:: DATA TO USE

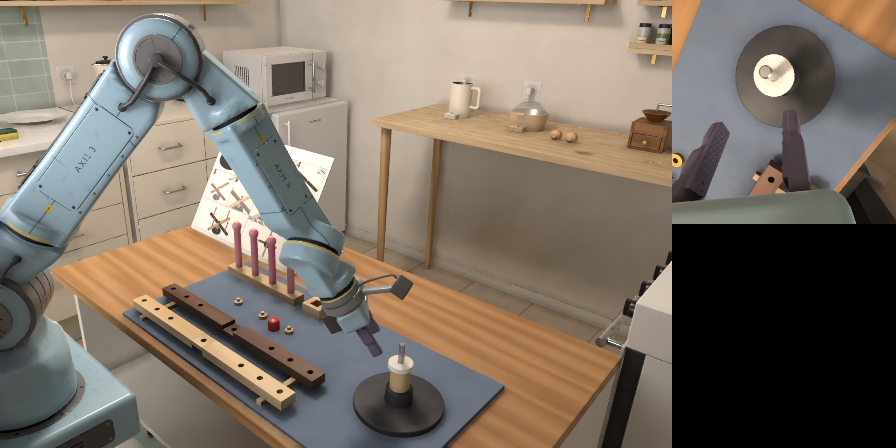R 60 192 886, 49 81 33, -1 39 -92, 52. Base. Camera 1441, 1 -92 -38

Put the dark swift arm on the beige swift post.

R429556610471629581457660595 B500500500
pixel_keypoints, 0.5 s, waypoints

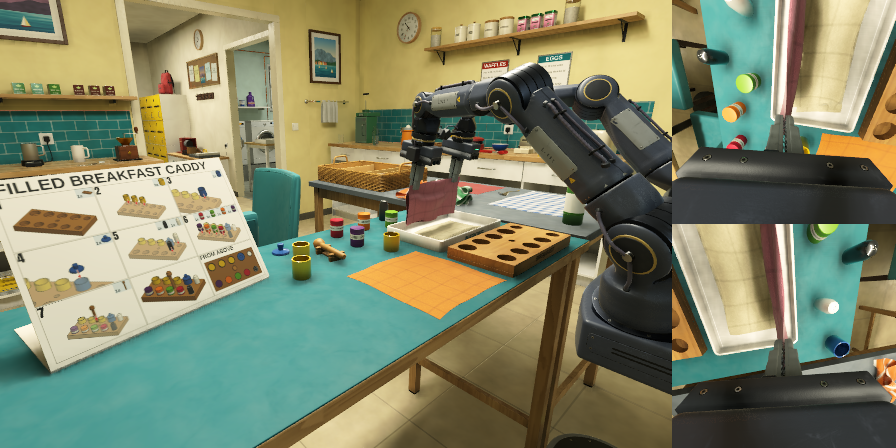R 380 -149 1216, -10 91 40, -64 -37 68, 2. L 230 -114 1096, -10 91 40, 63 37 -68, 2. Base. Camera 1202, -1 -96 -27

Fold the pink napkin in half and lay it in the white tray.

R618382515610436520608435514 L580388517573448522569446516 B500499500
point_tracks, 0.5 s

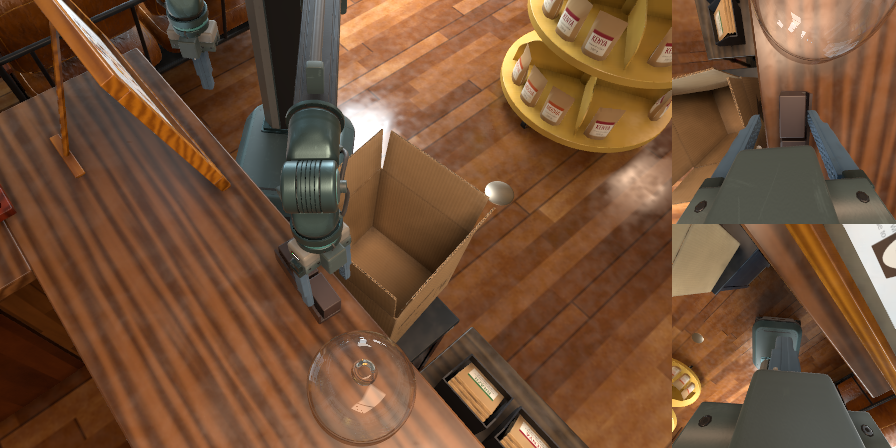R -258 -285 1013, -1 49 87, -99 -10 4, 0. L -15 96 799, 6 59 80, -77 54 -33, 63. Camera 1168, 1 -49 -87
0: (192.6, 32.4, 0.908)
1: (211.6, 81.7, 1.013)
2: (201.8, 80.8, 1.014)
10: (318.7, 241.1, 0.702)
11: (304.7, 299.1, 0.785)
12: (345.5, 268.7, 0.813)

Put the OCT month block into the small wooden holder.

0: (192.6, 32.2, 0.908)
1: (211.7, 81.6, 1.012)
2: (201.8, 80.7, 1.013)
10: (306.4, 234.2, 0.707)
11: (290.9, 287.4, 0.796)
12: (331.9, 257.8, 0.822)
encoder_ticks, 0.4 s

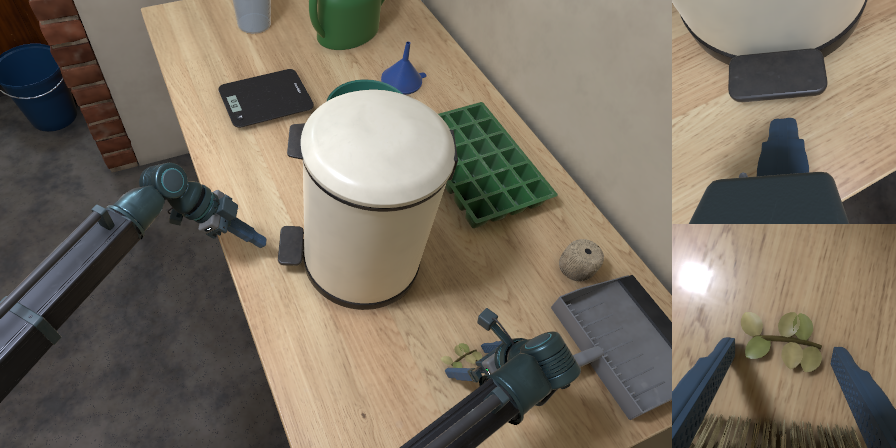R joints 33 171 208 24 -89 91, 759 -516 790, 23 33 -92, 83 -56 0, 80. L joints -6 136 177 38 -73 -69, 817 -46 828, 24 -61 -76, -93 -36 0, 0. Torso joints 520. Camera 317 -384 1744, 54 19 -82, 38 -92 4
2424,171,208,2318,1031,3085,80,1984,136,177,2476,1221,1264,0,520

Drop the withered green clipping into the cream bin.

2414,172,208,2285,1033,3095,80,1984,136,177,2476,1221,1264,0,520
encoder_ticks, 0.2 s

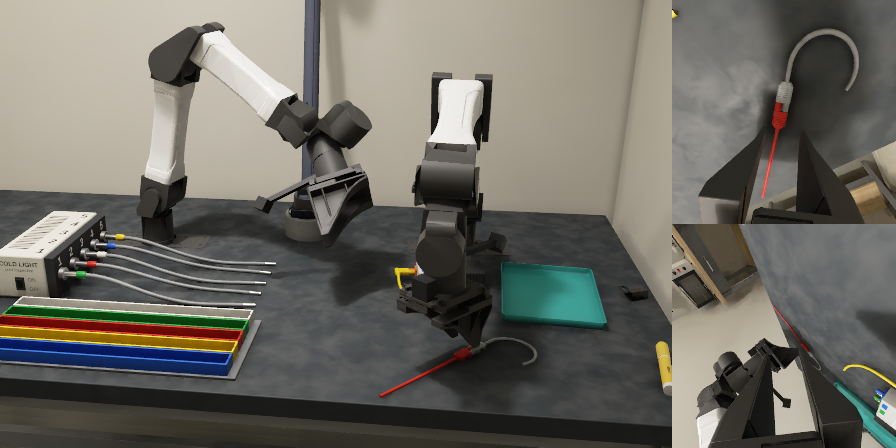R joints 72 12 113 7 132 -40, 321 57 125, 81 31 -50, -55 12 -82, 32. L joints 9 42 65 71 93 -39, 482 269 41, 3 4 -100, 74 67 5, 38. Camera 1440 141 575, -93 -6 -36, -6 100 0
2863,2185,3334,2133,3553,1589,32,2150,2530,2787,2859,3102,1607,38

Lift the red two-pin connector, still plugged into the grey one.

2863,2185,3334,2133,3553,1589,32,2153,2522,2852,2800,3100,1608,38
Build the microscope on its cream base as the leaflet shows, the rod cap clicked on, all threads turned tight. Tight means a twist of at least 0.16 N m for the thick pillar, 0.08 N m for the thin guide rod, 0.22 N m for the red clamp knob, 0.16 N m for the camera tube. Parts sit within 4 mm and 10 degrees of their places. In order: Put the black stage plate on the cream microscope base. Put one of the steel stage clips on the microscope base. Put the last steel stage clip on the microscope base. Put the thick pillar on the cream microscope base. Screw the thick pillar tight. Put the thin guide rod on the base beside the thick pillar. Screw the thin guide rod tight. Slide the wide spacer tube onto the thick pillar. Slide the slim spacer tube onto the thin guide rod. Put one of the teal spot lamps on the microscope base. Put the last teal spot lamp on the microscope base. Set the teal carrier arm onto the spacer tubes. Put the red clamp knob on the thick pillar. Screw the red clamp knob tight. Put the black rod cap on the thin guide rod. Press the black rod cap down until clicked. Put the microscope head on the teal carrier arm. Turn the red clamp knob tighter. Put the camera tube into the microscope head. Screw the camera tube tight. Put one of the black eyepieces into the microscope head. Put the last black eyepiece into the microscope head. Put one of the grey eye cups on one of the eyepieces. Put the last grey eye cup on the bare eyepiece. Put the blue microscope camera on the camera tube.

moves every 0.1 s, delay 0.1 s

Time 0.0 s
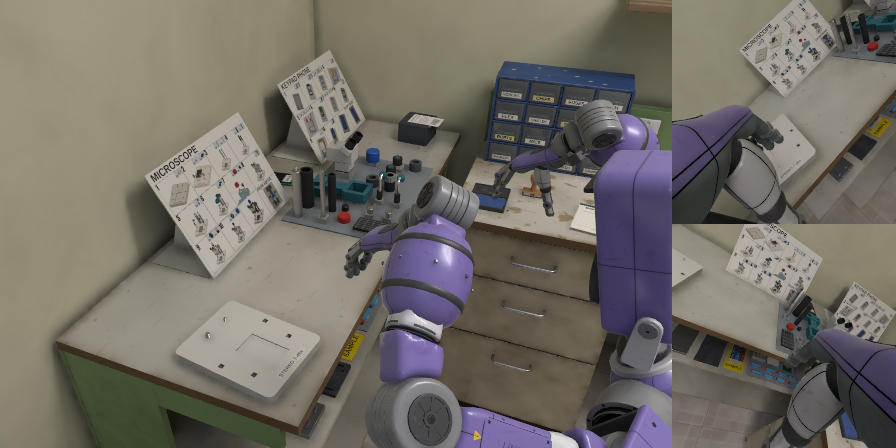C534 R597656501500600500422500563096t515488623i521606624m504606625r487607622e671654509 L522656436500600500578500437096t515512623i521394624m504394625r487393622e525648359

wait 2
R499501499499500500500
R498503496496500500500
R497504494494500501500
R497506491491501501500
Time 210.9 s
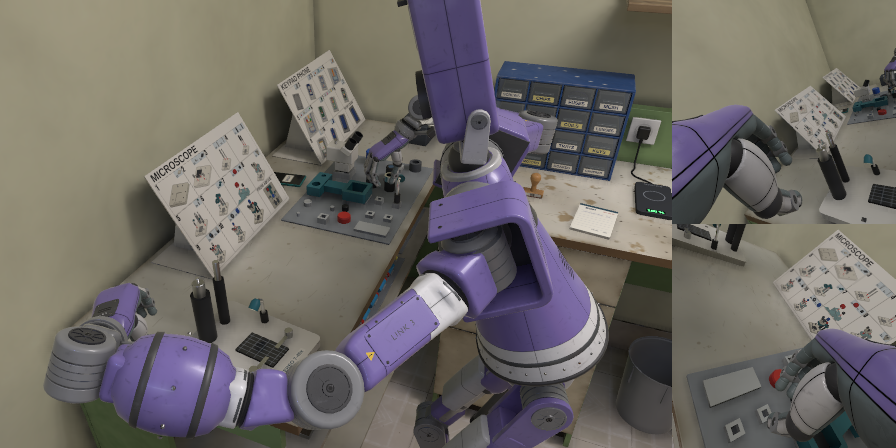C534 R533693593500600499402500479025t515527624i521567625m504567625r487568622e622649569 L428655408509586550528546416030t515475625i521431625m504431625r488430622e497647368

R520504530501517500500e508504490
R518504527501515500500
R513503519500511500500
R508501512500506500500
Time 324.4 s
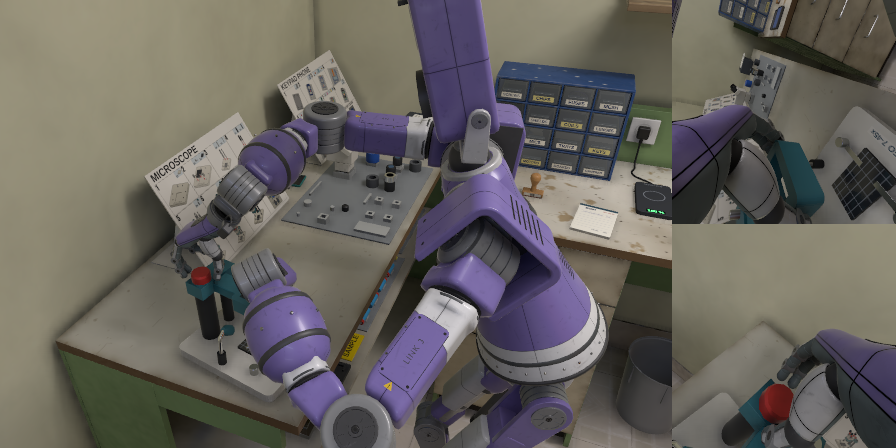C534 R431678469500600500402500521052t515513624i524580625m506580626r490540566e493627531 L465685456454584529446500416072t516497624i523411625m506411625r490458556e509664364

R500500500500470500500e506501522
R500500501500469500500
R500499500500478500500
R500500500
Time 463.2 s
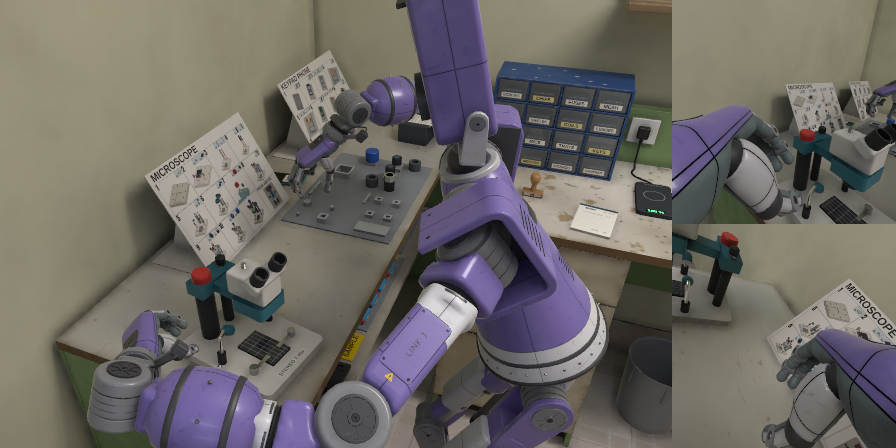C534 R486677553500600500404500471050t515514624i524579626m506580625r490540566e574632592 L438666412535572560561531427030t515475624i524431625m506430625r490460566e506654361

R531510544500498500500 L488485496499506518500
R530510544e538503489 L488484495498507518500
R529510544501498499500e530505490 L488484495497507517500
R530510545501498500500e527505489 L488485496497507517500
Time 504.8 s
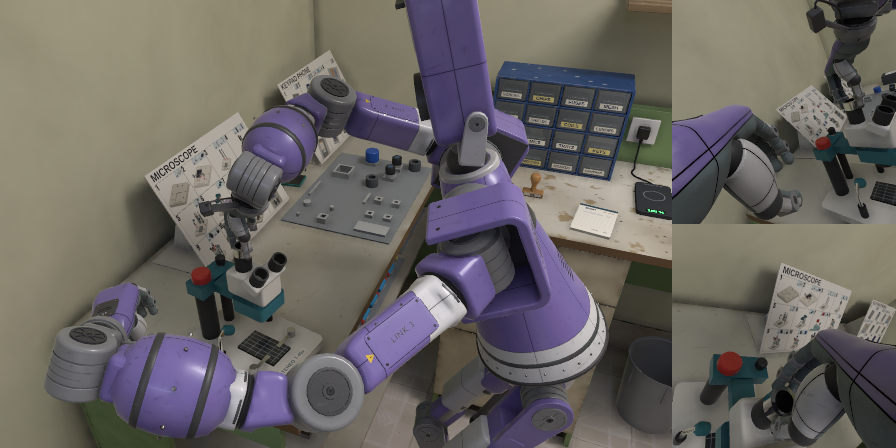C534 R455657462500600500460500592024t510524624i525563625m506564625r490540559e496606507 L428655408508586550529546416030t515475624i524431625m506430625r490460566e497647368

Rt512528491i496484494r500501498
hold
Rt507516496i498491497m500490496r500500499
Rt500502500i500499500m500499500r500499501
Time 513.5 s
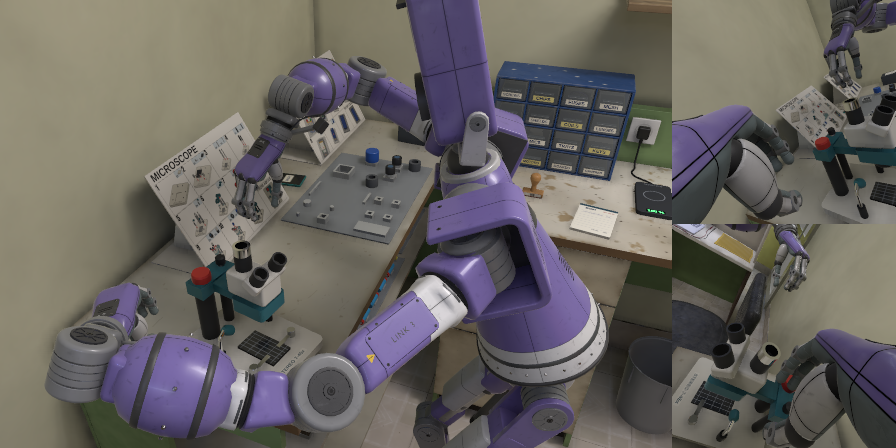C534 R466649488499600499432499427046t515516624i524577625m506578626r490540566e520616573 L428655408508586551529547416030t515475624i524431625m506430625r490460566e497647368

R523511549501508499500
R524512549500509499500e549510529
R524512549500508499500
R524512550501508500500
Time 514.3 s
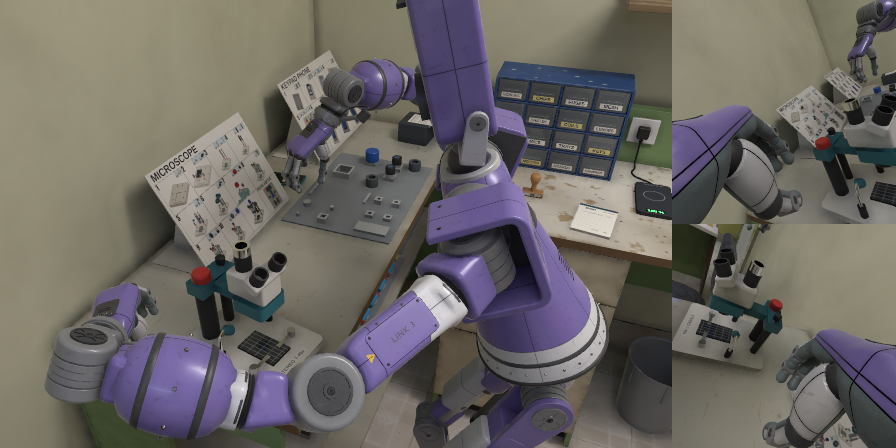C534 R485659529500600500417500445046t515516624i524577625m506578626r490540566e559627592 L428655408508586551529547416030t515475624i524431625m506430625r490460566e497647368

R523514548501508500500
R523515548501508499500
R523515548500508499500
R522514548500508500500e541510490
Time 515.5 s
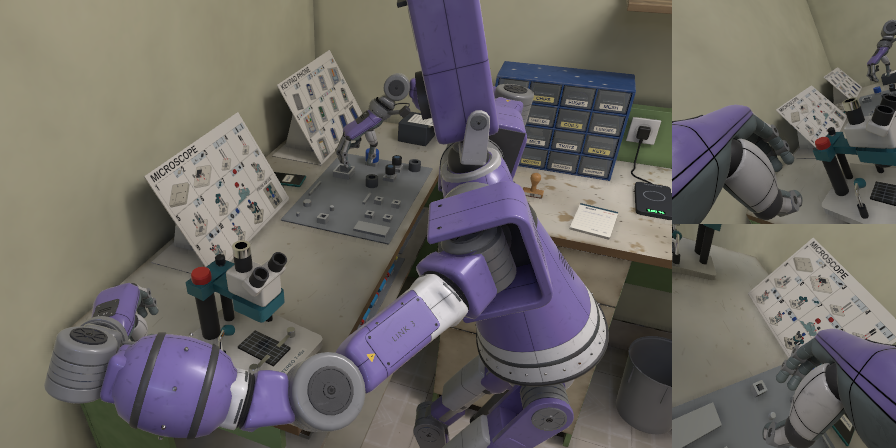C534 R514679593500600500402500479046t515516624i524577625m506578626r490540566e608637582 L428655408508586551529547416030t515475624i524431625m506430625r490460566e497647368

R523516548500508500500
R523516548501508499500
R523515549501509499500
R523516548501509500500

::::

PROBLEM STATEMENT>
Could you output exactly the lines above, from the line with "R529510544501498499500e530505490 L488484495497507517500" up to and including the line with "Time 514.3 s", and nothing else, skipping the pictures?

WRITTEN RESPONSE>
R529510544501498499500e530505490 L488484495497507517500
R530510545501498500500e527505489 L488485496497507517500
Time 504.8 s
C534 R455657462500600500460500592024t510524624i525563625m506564625r490540559e496606507 L428655408508586550529546416030t515475624i524431625m506430625r490460566e497647368

Rt512528491i496484494r500501498
hold
Rt507516496i498491497m500490496r500500499
Rt500502500i500499500m500499500r500499501
Time 513.5 s
C534 R466649488499600499432499427046t515516624i524577625m506578626r490540566e520616573 L428655408508586551529547416030t515475624i524431625m506430625r490460566e497647368

R523511549501508499500
R524512549500509499500e549510529
R524512549500508499500
R524512550501508500500
Time 514.3 s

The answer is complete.